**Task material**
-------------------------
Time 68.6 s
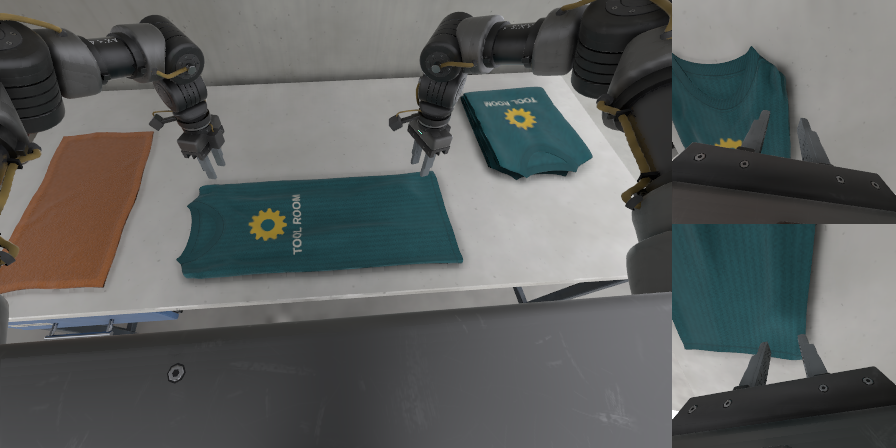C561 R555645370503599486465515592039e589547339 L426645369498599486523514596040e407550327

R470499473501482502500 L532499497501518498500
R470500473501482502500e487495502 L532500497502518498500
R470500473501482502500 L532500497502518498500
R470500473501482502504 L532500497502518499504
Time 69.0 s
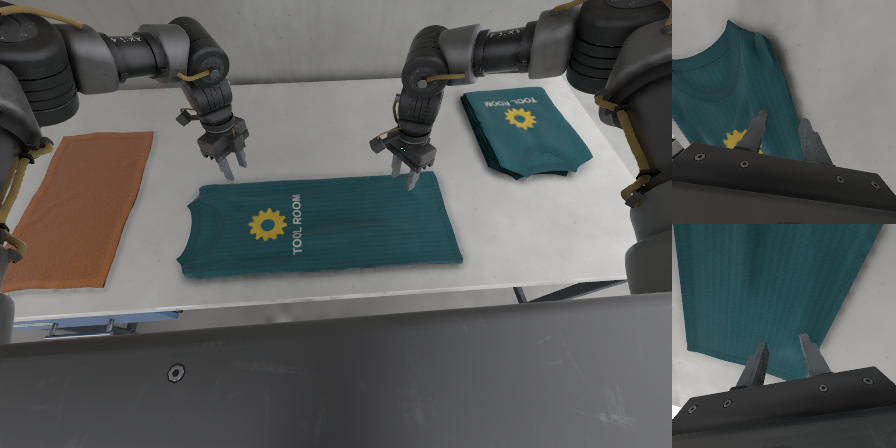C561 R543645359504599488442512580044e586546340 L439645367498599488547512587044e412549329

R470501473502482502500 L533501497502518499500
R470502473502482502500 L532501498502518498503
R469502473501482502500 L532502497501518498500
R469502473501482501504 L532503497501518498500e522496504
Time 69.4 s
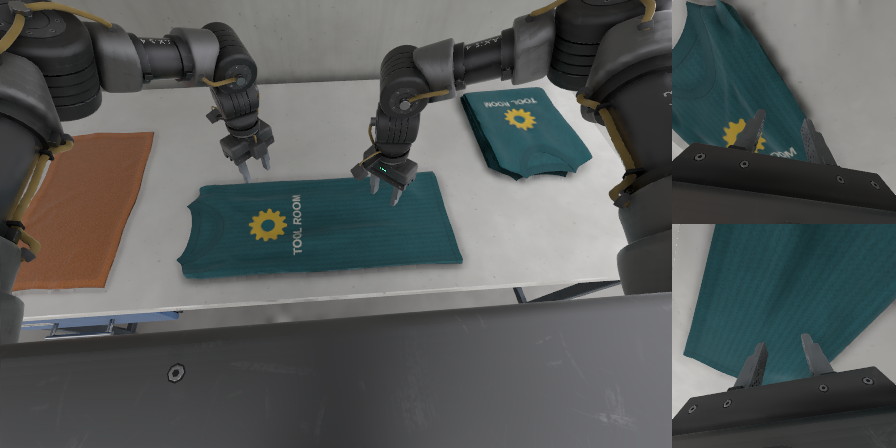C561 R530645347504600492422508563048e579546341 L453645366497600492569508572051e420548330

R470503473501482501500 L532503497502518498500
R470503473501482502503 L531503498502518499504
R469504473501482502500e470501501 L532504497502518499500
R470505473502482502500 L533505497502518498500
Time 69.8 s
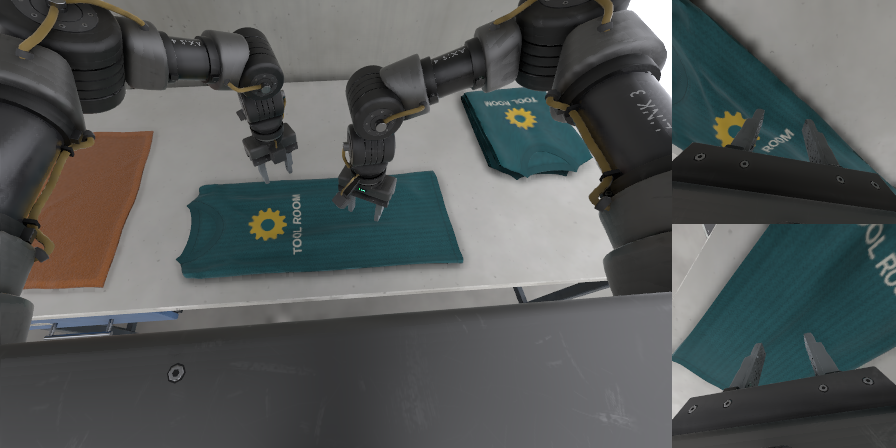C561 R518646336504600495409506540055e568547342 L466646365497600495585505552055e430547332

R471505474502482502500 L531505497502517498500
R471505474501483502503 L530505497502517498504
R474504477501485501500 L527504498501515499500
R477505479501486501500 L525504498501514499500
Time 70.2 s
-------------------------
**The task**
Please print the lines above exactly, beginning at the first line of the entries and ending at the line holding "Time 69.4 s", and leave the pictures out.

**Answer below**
Time 68.6 s
C561 R555645370503599486465515592039e589547339 L426645369498599486523514596040e407550327

R470499473501482502500 L532499497501518498500
R470500473501482502500e487495502 L532500497502518498500
R470500473501482502500 L532500497502518498500
R470500473501482502504 L532500497502518499504
Time 69.0 s
C561 R543645359504599488442512580044e586546340 L439645367498599488547512587044e412549329

R470501473502482502500 L533501497502518499500
R470502473502482502500 L532501498502518498503
R469502473501482502500 L532502497501518498500
R469502473501482501504 L532503497501518498500e522496504
Time 69.4 s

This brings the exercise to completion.